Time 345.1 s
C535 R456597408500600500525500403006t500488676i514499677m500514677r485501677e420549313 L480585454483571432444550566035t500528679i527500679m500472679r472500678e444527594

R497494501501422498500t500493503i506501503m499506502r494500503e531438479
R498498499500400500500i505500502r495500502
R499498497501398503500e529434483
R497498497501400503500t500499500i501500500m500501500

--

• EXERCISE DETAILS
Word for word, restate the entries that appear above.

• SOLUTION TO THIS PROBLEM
Time 345.1 s
C535 R456597408500600500525500403006t500488676i514499677m500514677r485501677e420549313 L480585454483571432444550566035t500528679i527500679m500472679r472500678e444527594

R497494501501422498500t500493503i506501503m499506502r494500503e531438479
R498498499500400500500i505500502r495500502
R499498497501398503500e529434483
R497498497501400503500t500499500i501500500m500501500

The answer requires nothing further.